On 15 July, Phuket governor Chotnarin Kerdsom presented Nene an appreciation certificate in a ceremony at the Phuket Provincial Hall. On 12 August, on the ceremony for National Mother's Day 2026 in Pak Kret district, Nonthaburi, Princess Maha Chakri Sirindhorn honoured her with a certificate citing her as an "outstandingly filial child.

=== Judges' Callbacks ===
For the 2026 season, AGT introduced a new round called Judges' Callbacks in which each judge calls an act back for a performance. Nene was called up by Mandel and performed "Hysteria" by the British rock band Muse for Mandel and guest judge Nikki Glaser. The broadcast was scheduled for 11 August 2026, but aired as an "early release" on AGT YouTube channel on 8 August. Her performance was an instant hit again, with over 2.1 million views within 24 hours of release on YouTube. Mandel and Glaser chose her as one of the acts going through to the AGT Live Shows.

=== Quarterfinals ===
On August 25, Nene performed "Black Hole Sun" by Soundgarden in the live quarterfinals competition. Her attire reflected Thai culture: a sleeveless jacket in Tita style of Phuket's Baba-Peranakan and a silk fabric called Manjakiri brocade or Sompak Pum, worn over trousers.

==== Reactions ====
Mandel was the first to comment, saying, "I know I'm not supposed to say this. NBC, give her the million right now." Vergara said, "Nene, I think you could really win this competition... You can play that guitar...insanely." Mel B said, "How could I not do this" and gave Nene the Golden Buzzer, sending her directly to the final.

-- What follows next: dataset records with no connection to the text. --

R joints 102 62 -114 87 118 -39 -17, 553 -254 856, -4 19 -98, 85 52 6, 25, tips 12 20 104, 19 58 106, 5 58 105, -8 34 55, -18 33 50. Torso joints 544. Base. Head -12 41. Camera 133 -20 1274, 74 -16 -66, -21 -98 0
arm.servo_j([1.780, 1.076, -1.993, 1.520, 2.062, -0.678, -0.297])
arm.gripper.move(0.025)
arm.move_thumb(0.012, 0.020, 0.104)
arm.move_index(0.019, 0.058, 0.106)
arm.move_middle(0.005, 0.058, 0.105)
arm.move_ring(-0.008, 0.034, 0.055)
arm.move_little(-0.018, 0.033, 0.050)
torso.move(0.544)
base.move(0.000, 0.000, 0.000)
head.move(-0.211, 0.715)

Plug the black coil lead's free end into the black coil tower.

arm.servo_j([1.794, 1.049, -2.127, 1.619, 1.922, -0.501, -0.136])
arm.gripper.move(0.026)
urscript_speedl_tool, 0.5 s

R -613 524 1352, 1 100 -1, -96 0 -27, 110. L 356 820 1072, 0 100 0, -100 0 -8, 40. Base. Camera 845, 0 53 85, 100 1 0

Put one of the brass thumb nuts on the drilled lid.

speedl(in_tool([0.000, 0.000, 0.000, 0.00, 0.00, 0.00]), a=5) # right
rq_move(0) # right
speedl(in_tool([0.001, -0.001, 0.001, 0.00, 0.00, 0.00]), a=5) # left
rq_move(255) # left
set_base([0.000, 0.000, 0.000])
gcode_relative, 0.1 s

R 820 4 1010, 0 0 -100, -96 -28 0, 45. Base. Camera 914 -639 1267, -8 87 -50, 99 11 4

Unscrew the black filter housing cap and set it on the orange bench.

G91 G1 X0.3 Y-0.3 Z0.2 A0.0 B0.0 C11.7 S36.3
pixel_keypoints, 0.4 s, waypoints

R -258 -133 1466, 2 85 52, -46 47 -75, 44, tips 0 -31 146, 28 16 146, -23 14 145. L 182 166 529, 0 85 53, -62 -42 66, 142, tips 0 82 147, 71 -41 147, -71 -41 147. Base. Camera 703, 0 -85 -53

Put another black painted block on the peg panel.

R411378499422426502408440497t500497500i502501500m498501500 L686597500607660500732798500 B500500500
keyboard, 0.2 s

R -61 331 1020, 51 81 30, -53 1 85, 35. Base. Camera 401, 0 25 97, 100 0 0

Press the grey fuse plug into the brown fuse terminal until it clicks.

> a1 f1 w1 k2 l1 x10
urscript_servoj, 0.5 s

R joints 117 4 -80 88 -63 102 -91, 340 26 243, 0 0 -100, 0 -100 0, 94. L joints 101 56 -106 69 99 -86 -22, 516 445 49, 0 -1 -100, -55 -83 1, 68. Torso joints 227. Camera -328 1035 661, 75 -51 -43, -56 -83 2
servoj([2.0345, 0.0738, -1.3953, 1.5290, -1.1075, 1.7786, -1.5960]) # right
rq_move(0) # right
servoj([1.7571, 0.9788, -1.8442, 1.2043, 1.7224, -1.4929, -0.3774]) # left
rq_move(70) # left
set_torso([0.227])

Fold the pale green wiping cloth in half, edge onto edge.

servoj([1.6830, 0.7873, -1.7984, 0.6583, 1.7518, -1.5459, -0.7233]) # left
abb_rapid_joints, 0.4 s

Vicky Cornell, widow of Soundgarden frontman Chris Cornell, praised Nene's performance, describing it as an exceptional rendition and an honour to her late husband. On 29 August, Thai rock musician Aed Carabao announced on Facebook that he would give Nene 1 million baht (~$30,000) for her journey on AGT. On 5 September, she was awarded a continuing scholarship from Thailand's largest private company, the CP Group. Nene's family also received a 98 square metre luxury condominium in Bangkok as a congratulatory gift from the Chearavanont family, which owns CP group and is the second-richest family in Thailand.

===Finals===
The final round of AGT was held on 22 September 2026. Nene performed a cover of "Seven Nation Army" by the White Stripes. She was assisted by the AGT house drummer Ashelee Nicole Nino representing the duo, Jack White and Meg White, who made the original recordings. An all-female-sibling rock band The Warning paid her a visit during rehearsal and together performed the band's new song "Kerosene".

==== Reactions ====
Mel B commented on her performance, saying, "Well, I'm glad that I pressed my golden buzzer. Because not only do you have such mysterious, mystical stage presence… If you don't win this, I'm gonna sell Howie's new house." Appreciating the performance, Mandel urged the Americans to vote for Nene: "The biggest, most talented, most viral talent to be on that stage... You should win. Give her the million, America. Give her the million."

==== Finale ====
On 23 September, Nene performed with Linkin Park with the band's 2024 single "The Emptiness Machine." The band's frontman Mike Shinoda remarked on Nene as "incredible, incredible." The final results were announced and Nene was declared the winner to receive the US$1 million prize money. The prize will be paid as an annuity of $25,000 per year over a 40 year period, or (at Royal's option) as a single payment of the annuity's present value of about $300,000.

After her AGT win, Nene was booked to open for US heavy metal band Avenged Sevenfold at their upcoming Singapore show scheduled for 13 October, 2026.